I create an index like this:
curl --location --request PUT 'http://127.0.0.1:9200/test/' \
--header 'Content-Type: application/json' \
--data-raw '{
"settings" : {
"number_of_shards" : 1
},
"mappings" : {
"properties" : {
"word" : { "type" : "text" }
}
}
}'
when I create a document:
curl --location --request POST 'http://127.0.0.1:9200/test/_doc/' \
--header 'Content-Type: application/json' \
--data-raw '{ "word":"organic" }'
And finally, search with an intentionally misspelled word:
curl --location --request POST 'http://127.0.0.1:9200/test/_search' \
--header 'Content-Type: application/json' \
--data-raw '{
"suggest": {
"001" : {
"text" : "rganic",
"term" : {
"field" : "word"
}
}
}
}'
The word 'organic' lost the first letter - ES never gives suggestion options for such a mispell (works absolutely fine for any other misspells - 'orgnic', 'oragnc' and 'organi'). What am I missing?

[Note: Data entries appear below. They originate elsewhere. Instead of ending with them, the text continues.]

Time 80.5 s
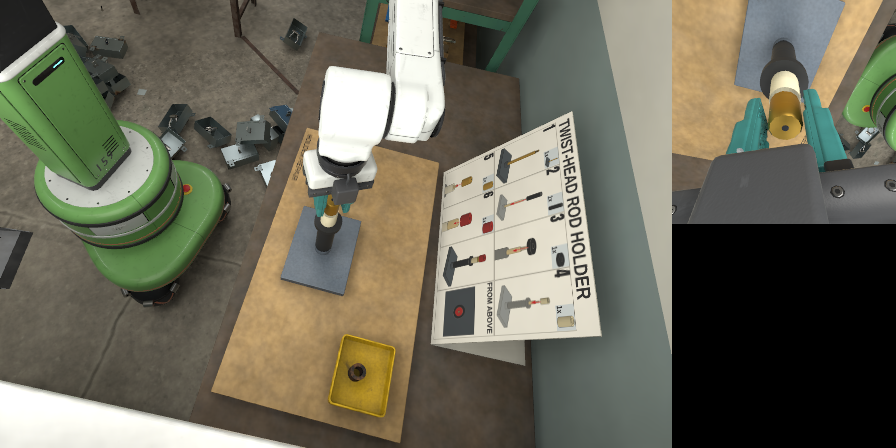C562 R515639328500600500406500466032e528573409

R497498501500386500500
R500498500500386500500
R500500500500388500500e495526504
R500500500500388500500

This is happening because of the prefix_length
parameter: https://www.elastic.co/guide/en/elasticsearch/reference/current/search-suggesters.html . It defaults to 1, i.e. at least 1 letter from the beginning of the term has to match. You can set prefix_length
to 0 but this will have performance implications. Only your hardware, your setup and your dataset can show you exactly what those will be in practice in your case, i.e. try it :). However, be careful - Elasticsearch and Lucene devs set the default to 1 for a reason.
Here's a query which for me returns the suggestion result you're after on Elasticsearch 7.4.0 after I perform your setup steps.
curl --location --request POST 'http://127.0.0.1:9200/test/_search' \
--header 'Content-Type: application/json' \
--data-raw '{
"suggest": {
"001" : {
"text" : "rganic",
"term" : {
"field" : "word",
"prefix_length": 0
}
}
}
}'